То же с литературой. Ахиллесова пята письменности – она устремлена в будущее, в котором существовать невозможно (когда меня прочтут, мне будет глубоко всё равно), отсюда невозможность коммуникации, осуществление которой я какое-то время допускал (ну, вот и она, последняя, отвалилась, как насытившаяся пиявка).
Всё хорошо. За окном снегопад. Ползут осторожные огни. Мороз крепчает. Человечество, будто предчувствуя Судный день, торопится перегнать в цифру всё, дабы замумифицироваться в дигитальном ковчеге и отчалить на нем в Грядущее. Bon voyage !
* * *
Мы встретились с Сулевом возле кинотеатра «Сыпрус» (что от него осталось) и засели в «Сан-Патрике»; он только что вернулся из Ямияла – навещал сына – и ему не терпелось выговориться… но не выходило. Сильно нервничал; дергался, выглядел потерянным, всё время облизывал губы и озирался. Мы взяли сразу по два черных кофе, чтобы не ходить, и сели в темном малом зале подальше от окон и шумных посетителей. Тут Сулева прорвало; говорил на редкость много и быстро, крутил самокрутки и порывался выйти, но сам себя останавливал, потому что хотел говорить, и тогда мы с ним вместе вышли… его голос дрожал, руки тряслись; он был сильно бледен… на улице, наконец, он подошел к сути, сказал, что Ристо жалуется на плохой сон – ему дают таблетки, а он от них отказывается, и врач Сулеву сказала, что это может не в его пользу сказаться на комиссии; Сулев битых три часа уговаривал сына принимать лекарство…
– Я его прошу принимать лекарство, пойти на компромисс, а сам понимаю, что говорю глупости…
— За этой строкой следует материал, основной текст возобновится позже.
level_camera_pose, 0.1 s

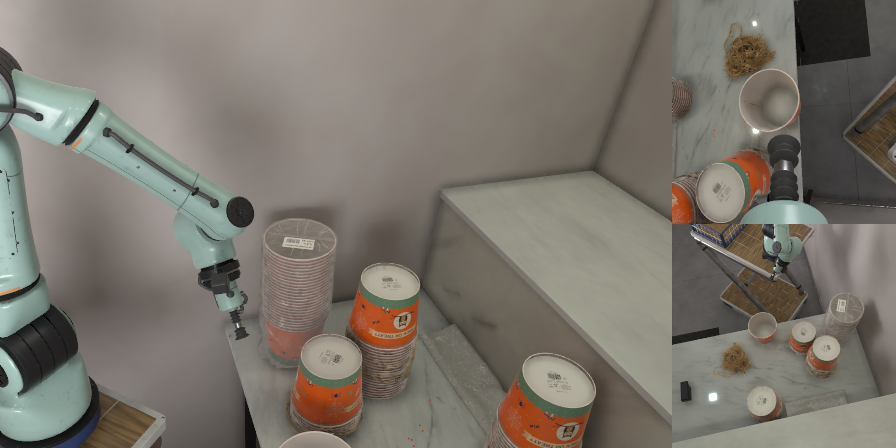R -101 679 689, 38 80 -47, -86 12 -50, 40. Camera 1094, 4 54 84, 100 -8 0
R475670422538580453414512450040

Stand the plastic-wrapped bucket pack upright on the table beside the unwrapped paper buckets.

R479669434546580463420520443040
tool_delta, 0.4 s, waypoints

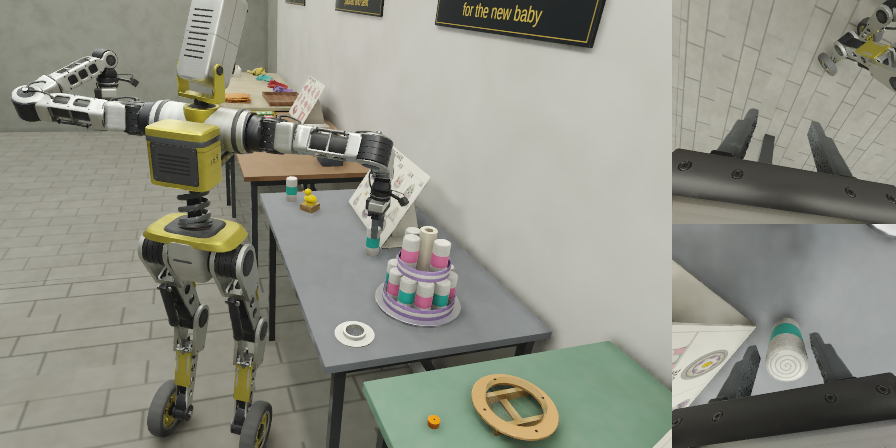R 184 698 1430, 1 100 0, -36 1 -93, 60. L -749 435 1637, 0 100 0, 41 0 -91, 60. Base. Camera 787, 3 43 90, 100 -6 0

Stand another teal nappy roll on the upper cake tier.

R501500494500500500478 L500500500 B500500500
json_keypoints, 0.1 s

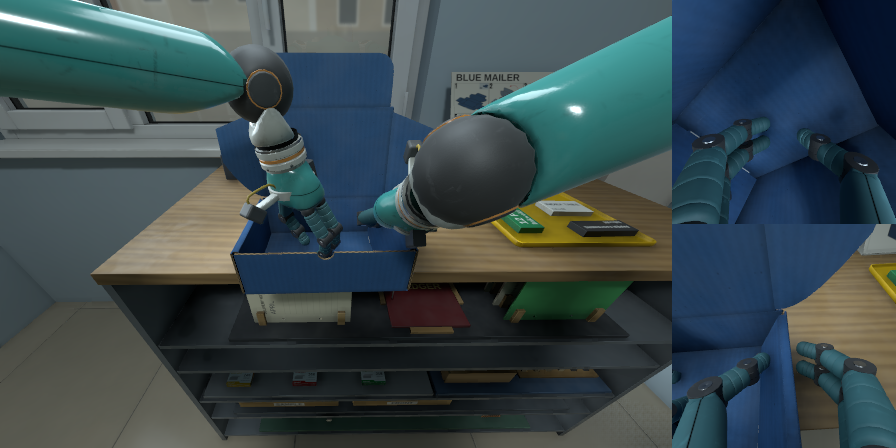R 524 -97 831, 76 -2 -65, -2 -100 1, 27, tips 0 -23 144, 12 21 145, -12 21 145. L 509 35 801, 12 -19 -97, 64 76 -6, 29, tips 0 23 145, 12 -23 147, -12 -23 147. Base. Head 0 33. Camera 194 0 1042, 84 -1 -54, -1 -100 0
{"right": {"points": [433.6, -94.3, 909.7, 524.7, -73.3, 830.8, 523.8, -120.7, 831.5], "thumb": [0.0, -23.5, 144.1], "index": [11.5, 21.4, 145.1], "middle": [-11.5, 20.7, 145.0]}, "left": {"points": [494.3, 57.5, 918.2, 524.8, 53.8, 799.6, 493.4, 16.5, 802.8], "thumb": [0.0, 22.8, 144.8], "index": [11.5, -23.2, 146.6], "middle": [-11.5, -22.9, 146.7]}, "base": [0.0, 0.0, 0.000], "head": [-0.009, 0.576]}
И в эту секунду, когда он произнес эти слова, меня пронзила цепочка воспоминаний, внутри меня будто вспыхнуло, как молния, которая вдруг разом осветила в темной, как ночь, комнате несколько предметов: во-первых, я вспомнил, как мать мне привезла туда плеер с моей старой кассетой, на которой была записана «Группа крови»; во-вторых, я вспомнил, как той же ночью слушал ее; в-третьих, когда я слушал «Спокойную ночь», в самом конце песни, во время восходящего соло, мне припомнилось, как я услышал эту песню в первый раз: это было в телефонной будке, возле бывшего Машиностроительного завода, на улице Вольта, там был аппарат, по которому можно было говорить бесконечно – бросил двушку, и болтай сколько хочешь, – мой приятель поставил мне «Группу крови», я слушал как завороженный, «Спокойная ночь» меня просто околдовала, я лежал в ту ночь в Ямияла, слушал, вспоминая, как тогда, на Вольта, в будке меня охватил экстаз, и вдруг – непостижимым образом мое сознание выбрасывает глубинное воспоминание, которое логически никак не связано ни с Цоем, ни с поэзией этой песни, ни с чем – я вспоминаю мое двенадцатилетие… просыпаюсь утром и вижу: на столе стоит пепси-кола, торт, высокие стаканы с наклейками яхт (отзвук Олимпиады) и мамин подарок – толстенький марочный альбом в кожаной обложке, вскакиваю, бросаюсь к альбому, открываю и вижу – блок ново-гвинейских марок с футболистами! Яркие, солнечные… Эти марки стали моими самыми любимыми. К ним впоследствии добавилось два южнокорейских блока, приуроченных к футбольному чемпионату в Мексике… Как я рыдал там, в Ямияла, в ту ночь! Как меня разобрало! Я никогда в жизни не плакал так сильно, сердцем… мою грудь просто разрывало от боли (возможно, еще и потому, что я душил слезы, и плач шел внутрь меня: он вырывался из сердца и, придушенный, возвращался в него, – остановиться было почти невозможно: я мог захлебнуться в нем, как в собственной рвоте)… Какой подарок мне мама сделала! Какой подарок! Как меня вывернуло в ту ночь!